RedVDS did not own the physical hardware; instead, it rented capacity from third-party hosting providers in the US, UK, France, Canada, the Netherlands and Germany. This approach let criminals choose IP addresses geographically close to their targets, helping them bypass geofencing and country-based filtering and making malicious traffic appear more legitimate during risk-based checks.
Attack Tactics and the Role of Artificial Intelligence
Customers of RedVDS hosted a wide toolkit on their rented servers, including bulk mailers, email address harvesters, anonymization tools, bots for automated attacks and remote access software. From this environment they executed phishing campaigns, credential theft, account takeover (ATO), BEC attacks and a range of financial fraud schemes.
Microsoft observed that many threat actors on RedVDS used AI-powered tools, including generative models such as ChatGPT, to craft more convincing phishing emails and business correspondence templates. Others relied on deepfake video, face swapping and voice cloning to impersonate executives, suppliers or bank representatives, significantly increasing the success rate of social engineering and complicating manual verification of requests.
Payments for RedVDS were conducted in cryptocurrency, providing high anonymity for both operator and clients. Combined with flexible IP geolocation and minimal abuse controls, the platform exemplified a mature bulletproof hosting operation optimized for resilience and monetization.
Security Lessons: How Organizations Can Defend Against BEC and Bulletproof Hosting
The RedVDS case shows how inexpensive, easily accessible infrastructure can scale cybercrime to a global level. For organizations of all sizes, it reinforces the need to harden email security, financial workflows and remote access, rather than focusing solely on perimeter defenses.

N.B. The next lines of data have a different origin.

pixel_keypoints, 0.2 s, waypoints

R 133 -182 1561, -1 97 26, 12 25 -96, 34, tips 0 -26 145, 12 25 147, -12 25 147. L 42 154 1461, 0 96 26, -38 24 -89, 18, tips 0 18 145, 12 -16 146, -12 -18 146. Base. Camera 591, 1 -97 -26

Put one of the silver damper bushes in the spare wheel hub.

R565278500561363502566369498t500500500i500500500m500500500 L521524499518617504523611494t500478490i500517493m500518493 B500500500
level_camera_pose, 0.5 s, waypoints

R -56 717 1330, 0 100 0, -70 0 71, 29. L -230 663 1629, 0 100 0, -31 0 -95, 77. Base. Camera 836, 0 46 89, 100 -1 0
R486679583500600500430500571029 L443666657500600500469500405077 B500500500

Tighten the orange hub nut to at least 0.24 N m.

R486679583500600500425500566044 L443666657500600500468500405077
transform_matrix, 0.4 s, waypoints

Effective countermeasures include multi-factor authentication (MFA) on all critical accounts, strict out-of-band verification of any change in payment details (for example, confirming via a known phone number or secure messaging channel), and advanced email security controls capable of detecting phishing, business email compromise and anomalous sign-in behavior.
Regular security awareness training on BEC, phishing and AI-enhanced social engineering is essential, particularly for finance, legal, HR and executive staff. Organizations should also monitor for logins from unusual geolocations, suspicious proxies or newly seen hosting providers, and integrate threat intelligence feeds that flag known bulletproof hosting ranges where possible.

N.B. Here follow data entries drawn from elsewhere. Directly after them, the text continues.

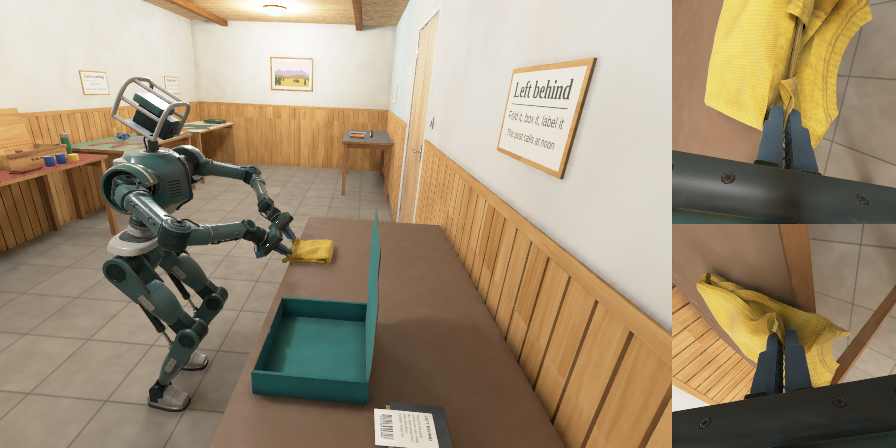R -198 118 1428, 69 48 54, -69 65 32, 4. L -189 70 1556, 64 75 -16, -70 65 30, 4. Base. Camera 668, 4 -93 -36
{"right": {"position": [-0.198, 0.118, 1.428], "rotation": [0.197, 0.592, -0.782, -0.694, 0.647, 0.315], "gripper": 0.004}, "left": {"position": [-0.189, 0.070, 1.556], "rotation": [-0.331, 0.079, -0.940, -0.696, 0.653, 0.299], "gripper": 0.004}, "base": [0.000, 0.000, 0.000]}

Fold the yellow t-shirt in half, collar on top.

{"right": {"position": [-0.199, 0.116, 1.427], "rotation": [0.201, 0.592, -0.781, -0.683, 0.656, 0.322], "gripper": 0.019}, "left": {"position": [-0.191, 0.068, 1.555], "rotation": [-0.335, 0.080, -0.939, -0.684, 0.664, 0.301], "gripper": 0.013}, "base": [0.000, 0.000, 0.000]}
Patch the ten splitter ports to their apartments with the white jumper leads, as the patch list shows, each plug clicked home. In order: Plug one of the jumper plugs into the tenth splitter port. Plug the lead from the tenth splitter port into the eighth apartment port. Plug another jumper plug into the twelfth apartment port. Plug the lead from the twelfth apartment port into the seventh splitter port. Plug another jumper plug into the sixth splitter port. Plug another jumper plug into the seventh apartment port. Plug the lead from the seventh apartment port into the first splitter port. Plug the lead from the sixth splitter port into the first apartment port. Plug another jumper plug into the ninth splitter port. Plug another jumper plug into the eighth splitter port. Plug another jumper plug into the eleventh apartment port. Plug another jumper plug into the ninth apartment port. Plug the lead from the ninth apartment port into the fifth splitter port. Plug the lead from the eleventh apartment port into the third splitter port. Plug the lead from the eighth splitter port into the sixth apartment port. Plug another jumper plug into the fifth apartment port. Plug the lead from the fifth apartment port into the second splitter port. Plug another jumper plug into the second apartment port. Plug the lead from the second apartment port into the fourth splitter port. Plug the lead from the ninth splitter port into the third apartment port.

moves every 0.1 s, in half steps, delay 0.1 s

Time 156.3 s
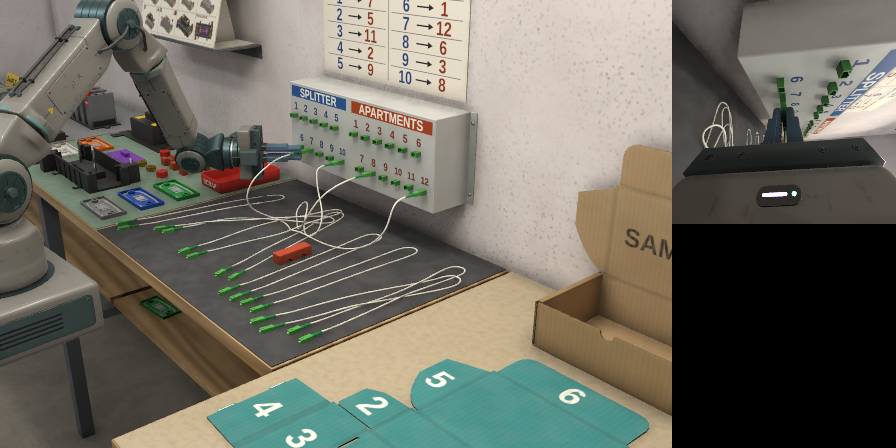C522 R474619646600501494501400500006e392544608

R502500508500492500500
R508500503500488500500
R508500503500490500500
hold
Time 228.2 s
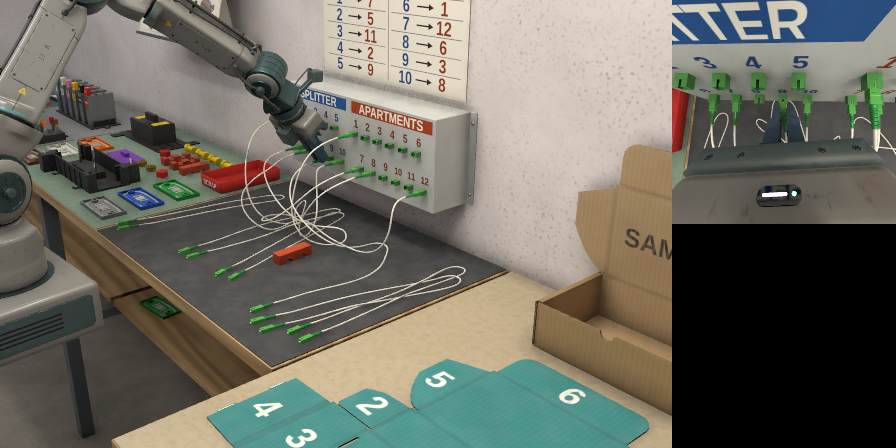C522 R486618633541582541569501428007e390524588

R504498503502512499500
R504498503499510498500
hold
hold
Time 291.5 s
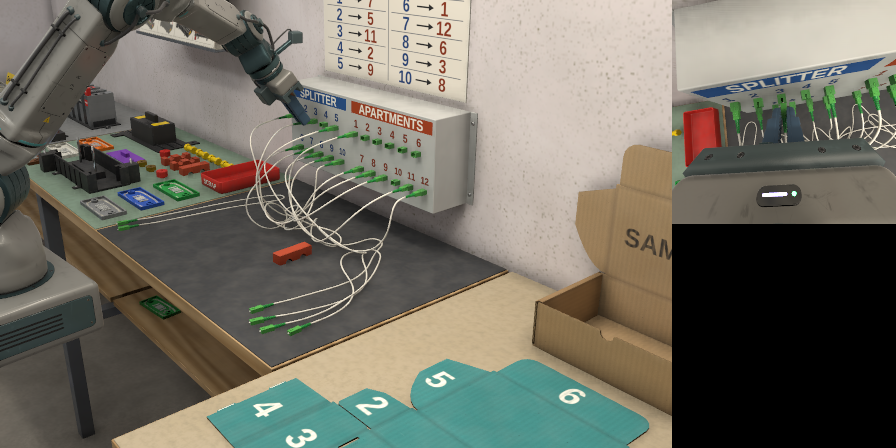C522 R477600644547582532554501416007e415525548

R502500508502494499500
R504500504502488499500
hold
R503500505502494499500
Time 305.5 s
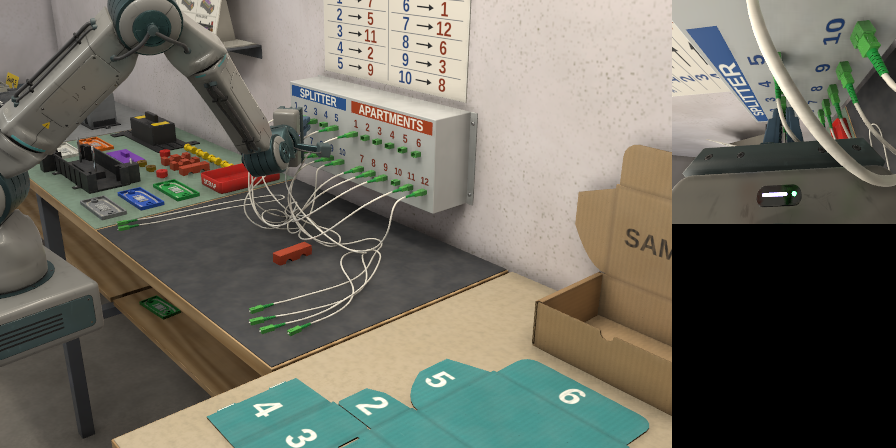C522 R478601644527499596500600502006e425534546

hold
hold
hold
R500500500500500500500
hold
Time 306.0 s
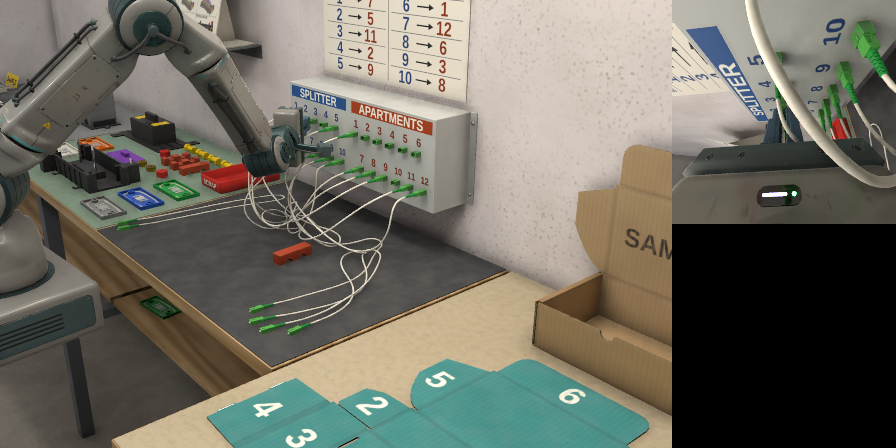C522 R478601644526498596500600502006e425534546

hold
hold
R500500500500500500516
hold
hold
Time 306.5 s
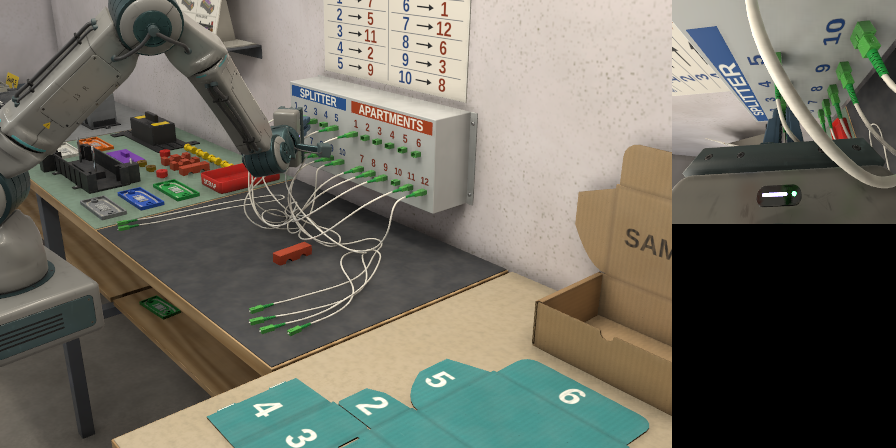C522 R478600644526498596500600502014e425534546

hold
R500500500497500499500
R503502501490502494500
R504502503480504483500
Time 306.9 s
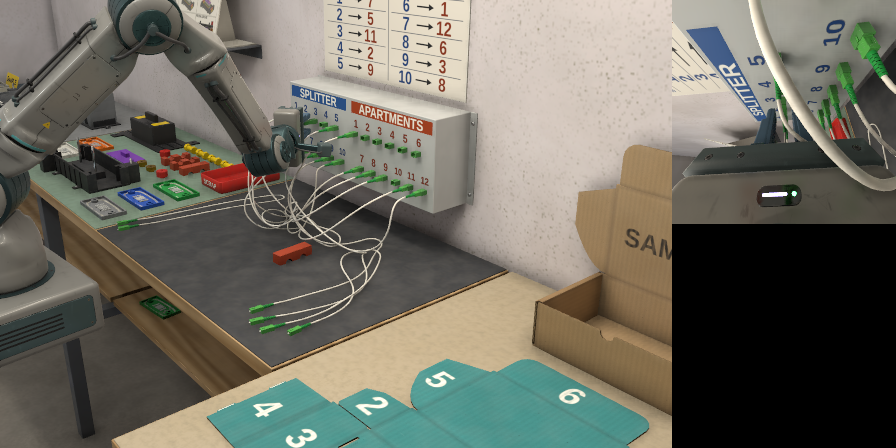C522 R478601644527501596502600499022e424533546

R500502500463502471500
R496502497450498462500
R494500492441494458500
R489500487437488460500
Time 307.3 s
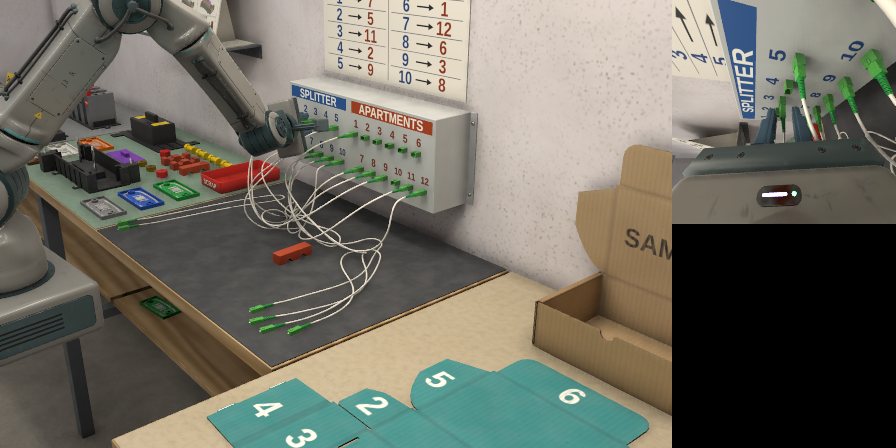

Although the dismantling of RedVDS is a significant achievement in disrupting cybercriminal infrastructure, similar platforms will continue to emerge. Businesses that invest in layered defenses, continuous monitoring and incident response readiness, and that stay informed through advisories from law enforcement and security vendors, will be better positioned to withstand the next generation of infrastructure-as-a-service threats.